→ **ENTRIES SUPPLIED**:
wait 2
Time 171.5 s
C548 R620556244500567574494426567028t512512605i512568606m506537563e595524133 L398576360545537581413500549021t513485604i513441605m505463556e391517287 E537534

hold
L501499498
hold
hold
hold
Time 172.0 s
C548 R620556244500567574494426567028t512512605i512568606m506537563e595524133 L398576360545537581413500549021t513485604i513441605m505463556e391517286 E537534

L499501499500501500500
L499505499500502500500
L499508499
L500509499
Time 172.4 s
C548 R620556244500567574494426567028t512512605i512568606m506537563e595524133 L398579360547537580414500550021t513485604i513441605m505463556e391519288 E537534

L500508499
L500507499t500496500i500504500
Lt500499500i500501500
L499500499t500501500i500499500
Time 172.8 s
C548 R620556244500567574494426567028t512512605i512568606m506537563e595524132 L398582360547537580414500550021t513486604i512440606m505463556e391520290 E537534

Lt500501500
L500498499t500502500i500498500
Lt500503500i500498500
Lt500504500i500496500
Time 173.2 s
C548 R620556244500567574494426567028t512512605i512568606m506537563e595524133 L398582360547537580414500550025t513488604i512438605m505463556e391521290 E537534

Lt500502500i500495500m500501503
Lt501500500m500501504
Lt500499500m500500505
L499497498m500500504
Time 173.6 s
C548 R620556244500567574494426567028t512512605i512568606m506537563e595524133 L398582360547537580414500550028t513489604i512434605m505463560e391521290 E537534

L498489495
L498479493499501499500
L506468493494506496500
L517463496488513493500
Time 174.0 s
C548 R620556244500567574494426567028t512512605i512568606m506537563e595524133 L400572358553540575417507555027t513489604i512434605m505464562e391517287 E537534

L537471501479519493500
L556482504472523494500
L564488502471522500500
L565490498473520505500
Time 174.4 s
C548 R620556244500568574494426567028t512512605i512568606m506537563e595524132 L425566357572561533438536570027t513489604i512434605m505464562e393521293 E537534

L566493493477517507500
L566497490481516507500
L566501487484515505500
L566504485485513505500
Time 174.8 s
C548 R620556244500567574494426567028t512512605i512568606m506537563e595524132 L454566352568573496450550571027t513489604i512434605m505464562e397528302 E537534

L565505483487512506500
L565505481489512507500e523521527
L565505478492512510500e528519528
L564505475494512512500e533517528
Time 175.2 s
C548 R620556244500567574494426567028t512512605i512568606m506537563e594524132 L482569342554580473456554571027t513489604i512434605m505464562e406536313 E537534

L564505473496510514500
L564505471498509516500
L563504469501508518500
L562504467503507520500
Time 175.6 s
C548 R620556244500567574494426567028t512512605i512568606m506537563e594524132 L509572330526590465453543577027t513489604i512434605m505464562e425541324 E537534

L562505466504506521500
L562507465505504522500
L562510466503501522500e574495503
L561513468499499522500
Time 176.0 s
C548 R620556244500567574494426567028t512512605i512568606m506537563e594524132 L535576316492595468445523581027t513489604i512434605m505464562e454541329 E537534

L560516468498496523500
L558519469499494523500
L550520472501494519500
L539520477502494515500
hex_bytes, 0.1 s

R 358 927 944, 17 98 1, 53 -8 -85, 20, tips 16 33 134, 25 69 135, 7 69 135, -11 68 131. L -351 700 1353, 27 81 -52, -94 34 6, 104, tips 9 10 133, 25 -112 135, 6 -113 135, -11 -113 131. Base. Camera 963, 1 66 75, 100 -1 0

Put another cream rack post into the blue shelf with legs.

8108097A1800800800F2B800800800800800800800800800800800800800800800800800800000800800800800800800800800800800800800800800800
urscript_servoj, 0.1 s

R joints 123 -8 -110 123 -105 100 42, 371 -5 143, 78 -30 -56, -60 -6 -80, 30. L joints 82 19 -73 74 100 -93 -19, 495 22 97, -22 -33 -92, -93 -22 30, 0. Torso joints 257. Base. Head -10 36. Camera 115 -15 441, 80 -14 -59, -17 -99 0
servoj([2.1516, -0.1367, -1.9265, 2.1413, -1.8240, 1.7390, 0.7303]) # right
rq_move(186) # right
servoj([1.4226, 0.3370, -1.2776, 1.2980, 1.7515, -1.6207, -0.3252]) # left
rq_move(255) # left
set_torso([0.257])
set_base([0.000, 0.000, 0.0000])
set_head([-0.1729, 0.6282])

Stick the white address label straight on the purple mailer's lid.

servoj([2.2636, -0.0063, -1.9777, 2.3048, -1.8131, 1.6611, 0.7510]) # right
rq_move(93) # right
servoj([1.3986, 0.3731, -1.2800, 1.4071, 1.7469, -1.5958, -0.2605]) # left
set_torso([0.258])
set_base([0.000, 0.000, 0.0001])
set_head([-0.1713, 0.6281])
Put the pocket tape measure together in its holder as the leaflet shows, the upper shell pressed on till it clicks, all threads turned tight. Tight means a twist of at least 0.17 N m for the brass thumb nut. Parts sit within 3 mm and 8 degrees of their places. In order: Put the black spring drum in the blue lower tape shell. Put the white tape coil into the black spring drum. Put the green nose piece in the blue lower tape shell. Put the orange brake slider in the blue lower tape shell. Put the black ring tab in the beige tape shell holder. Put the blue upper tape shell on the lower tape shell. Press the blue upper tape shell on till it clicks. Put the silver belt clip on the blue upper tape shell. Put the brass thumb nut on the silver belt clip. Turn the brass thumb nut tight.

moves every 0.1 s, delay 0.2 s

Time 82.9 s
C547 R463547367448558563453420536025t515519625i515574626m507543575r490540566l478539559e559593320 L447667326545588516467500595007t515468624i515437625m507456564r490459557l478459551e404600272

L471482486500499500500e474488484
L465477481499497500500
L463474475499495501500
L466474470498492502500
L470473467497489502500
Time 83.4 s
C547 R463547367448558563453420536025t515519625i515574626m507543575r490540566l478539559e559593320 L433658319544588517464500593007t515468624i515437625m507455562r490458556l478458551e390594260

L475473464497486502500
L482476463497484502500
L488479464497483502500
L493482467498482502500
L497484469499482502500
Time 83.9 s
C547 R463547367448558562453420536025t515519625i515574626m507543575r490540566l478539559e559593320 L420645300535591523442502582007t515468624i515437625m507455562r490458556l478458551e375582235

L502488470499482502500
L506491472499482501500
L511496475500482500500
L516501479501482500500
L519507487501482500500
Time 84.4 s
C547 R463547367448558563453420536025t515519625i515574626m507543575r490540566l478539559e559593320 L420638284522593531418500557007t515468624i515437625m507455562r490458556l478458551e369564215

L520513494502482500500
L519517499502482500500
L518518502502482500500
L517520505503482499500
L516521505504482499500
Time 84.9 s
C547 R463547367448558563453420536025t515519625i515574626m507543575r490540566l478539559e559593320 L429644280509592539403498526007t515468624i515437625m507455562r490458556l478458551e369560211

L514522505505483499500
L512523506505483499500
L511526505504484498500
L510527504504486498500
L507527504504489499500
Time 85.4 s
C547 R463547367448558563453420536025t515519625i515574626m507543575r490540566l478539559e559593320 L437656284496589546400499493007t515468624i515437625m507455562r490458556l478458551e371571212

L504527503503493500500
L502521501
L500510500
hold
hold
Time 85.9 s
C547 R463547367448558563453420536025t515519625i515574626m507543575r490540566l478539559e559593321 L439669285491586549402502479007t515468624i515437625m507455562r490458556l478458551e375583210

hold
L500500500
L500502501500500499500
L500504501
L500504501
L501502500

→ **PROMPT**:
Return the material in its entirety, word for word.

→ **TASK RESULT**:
wait 2
Time 171.5 s
C548 R620556244500567574494426567028t512512605i512568606m506537563e595524133 L398576360545537581413500549021t513485604i513441605m505463556e391517287 E537534

hold
L501499498
hold
hold
hold
Time 172.0 s
C548 R620556244500567574494426567028t512512605i512568606m506537563e595524133 L398576360545537581413500549021t513485604i513441605m505463556e391517286 E537534

L499501499500501500500
L499505499500502500500
L499508499
L500509499
Time 172.4 s
C548 R620556244500567574494426567028t512512605i512568606m506537563e595524133 L398579360547537580414500550021t513485604i513441605m505463556e391519288 E537534

L500508499
L500507499t500496500i500504500
Lt500499500i500501500
L499500499t500501500i500499500
Time 172.8 s
C548 R620556244500567574494426567028t512512605i512568606m506537563e595524132 L398582360547537580414500550021t513486604i512440606m505463556e391520290 E537534

Lt500501500
L500498499t500502500i500498500
Lt500503500i500498500
Lt500504500i500496500
Time 173.2 s
C548 R620556244500567574494426567028t512512605i512568606m506537563e595524133 L398582360547537580414500550025t513488604i512438605m505463556e391521290 E537534

Lt500502500i500495500m500501503
Lt501500500m500501504
Lt500499500m500500505
L499497498m500500504
Time 173.6 s
C548 R620556244500567574494426567028t512512605i512568606m506537563e595524133 L398582360547537580414500550028t513489604i512434605m505463560e391521290 E537534

L498489495
L498479493499501499500
L506468493494506496500
L517463496488513493500
Time 174.0 s
C548 R620556244500567574494426567028t512512605i512568606m506537563e595524133 L400572358553540575417507555027t513489604i512434605m505464562e391517287 E537534

L537471501479519493500
L556482504472523494500
L564488502471522500500
L565490498473520505500
Time 174.4 s
C548 R620556244500568574494426567028t512512605i512568606m506537563e595524132 L425566357572561533438536570027t513489604i512434605m505464562e393521293 E537534

L566493493477517507500
L566497490481516507500
L566501487484515505500
L566504485485513505500
Time 174.8 s
C548 R620556244500567574494426567028t512512605i512568606m506537563e595524132 L454566352568573496450550571027t513489604i512434605m505464562e397528302 E537534

L565505483487512506500
L565505481489512507500e523521527
L565505478492512510500e528519528
L564505475494512512500e533517528
Time 175.2 s
C548 R620556244500567574494426567028t512512605i512568606m506537563e594524132 L482569342554580473456554571027t513489604i512434605m505464562e406536313 E537534

L564505473496510514500
L564505471498509516500
L563504469501508518500
L562504467503507520500
Time 175.6 s
C548 R620556244500567574494426567028t512512605i512568606m506537563e594524132 L509572330526590465453543577027t513489604i512434605m505464562e425541324 E537534

L562505466504506521500
L562507465505504522500
L562510466503501522500e574495503
L561513468499499522500
Time 176.0 s
C548 R620556244500567574494426567028t512512605i512568606m506537563e594524132 L535576316492595468445523581027t513489604i512434605m505464562e454541329 E537534

L560516468498496523500
L558519469499494523500
L550520472501494519500
L539520477502494515500
hex_bytes, 0.1 s

R 358 927 944, 17 98 1, 53 -8 -85, 20, tips 16 33 134, 25 69 135, 7 69 135, -11 68 131. L -351 700 1353, 27 81 -52, -94 34 6, 104, tips 9 10 133, 25 -112 135, 6 -113 135, -11 -113 131. Base. Camera 963, 1 66 75, 100 -1 0

Put another cream rack post into the blue shelf with legs.

8108097A1800800800F2B800800800800800800800800800800800800800800800800800800000800800800800800800800800800800800800800800800
urscript_servoj, 0.1 s

R joints 123 -8 -110 123 -105 100 42, 371 -5 143, 78 -30 -56, -60 -6 -80, 30. L joints 82 19 -73 74 100 -93 -19, 495 22 97, -22 -33 -92, -93 -22 30, 0. Torso joints 257. Base. Head -10 36. Camera 115 -15 441, 80 -14 -59, -17 -99 0
servoj([2.1516, -0.1367, -1.9265, 2.1413, -1.8240, 1.7390, 0.7303]) # right
rq_move(186) # right
servoj([1.4226, 0.3370, -1.2776, 1.2980, 1.7515, -1.6207, -0.3252]) # left
rq_move(255) # left
set_torso([0.257])
set_base([0.000, 0.000, 0.0000])
set_head([-0.1729, 0.6282])

Stick the white address label straight on the purple mailer's lid.

servoj([2.2636, -0.0063, -1.9777, 2.3048, -1.8131, 1.6611, 0.7510]) # right
rq_move(93) # right
servoj([1.3986, 0.3731, -1.2800, 1.4071, 1.7469, -1.5958, -0.2605]) # left
set_torso([0.258])
set_base([0.000, 0.000, 0.0001])
set_head([-0.1713, 0.6281])
Put the pocket tape measure together in its holder as the leaflet shows, the upper shell pressed on till it clicks, all threads turned tight. Tight means a twist of at least 0.17 N m for the brass thumb nut. Parts sit within 3 mm and 8 degrees of their places. In order: Put the black spring drum in the blue lower tape shell. Put the white tape coil into the black spring drum. Put the green nose piece in the blue lower tape shell. Put the orange brake slider in the blue lower tape shell. Put the black ring tab in the beige tape shell holder. Put the blue upper tape shell on the lower tape shell. Press the blue upper tape shell on till it clicks. Put the silver belt clip on the blue upper tape shell. Put the brass thumb nut on the silver belt clip. Turn the brass thumb nut tight.

moves every 0.1 s, delay 0.2 s

Time 82.9 s
C547 R463547367448558563453420536025t515519625i515574626m507543575r490540566l478539559e559593320 L447667326545588516467500595007t515468624i515437625m507456564r490459557l478459551e404600272

L471482486500499500500e474488484
L465477481499497500500
L463474475499495501500
L466474470498492502500
L470473467497489502500
Time 83.4 s
C547 R463547367448558563453420536025t515519625i515574626m507543575r490540566l478539559e559593320 L433658319544588517464500593007t515468624i515437625m507455562r490458556l478458551e390594260

L475473464497486502500
L482476463497484502500
L488479464497483502500
L493482467498482502500
L497484469499482502500
Time 83.9 s
C547 R463547367448558562453420536025t515519625i515574626m507543575r490540566l478539559e559593320 L420645300535591523442502582007t515468624i515437625m507455562r490458556l478458551e375582235

L502488470499482502500
L506491472499482501500
L511496475500482500500
L516501479501482500500
L519507487501482500500
Time 84.4 s
C547 R463547367448558563453420536025t515519625i515574626m507543575r490540566l478539559e559593320 L420638284522593531418500557007t515468624i515437625m507455562r490458556l478458551e369564215

L520513494502482500500
L519517499502482500500
L518518502502482500500
L517520505503482499500
L516521505504482499500
Time 84.9 s
C547 R463547367448558563453420536025t515519625i515574626m507543575r490540566l478539559e559593320 L429644280509592539403498526007t515468624i515437625m507455562r490458556l478458551e369560211

L514522505505483499500
L512523506505483499500
L511526505504484498500
L510527504504486498500
L507527504504489499500
Time 85.4 s
C547 R463547367448558563453420536025t515519625i515574626m507543575r490540566l478539559e559593320 L437656284496589546400499493007t515468624i515437625m507455562r490458556l478458551e371571212

L504527503503493500500
L502521501
L500510500
hold
hold
Time 85.9 s
C547 R463547367448558563453420536025t515519625i515574626m507543575r490540566l478539559e559593321 L439669285491586549402502479007t515468624i515437625m507455562r490458556l478458551e375583210

hold
L500500500
L500502501500500499500
L500504501
L500504501
L501502500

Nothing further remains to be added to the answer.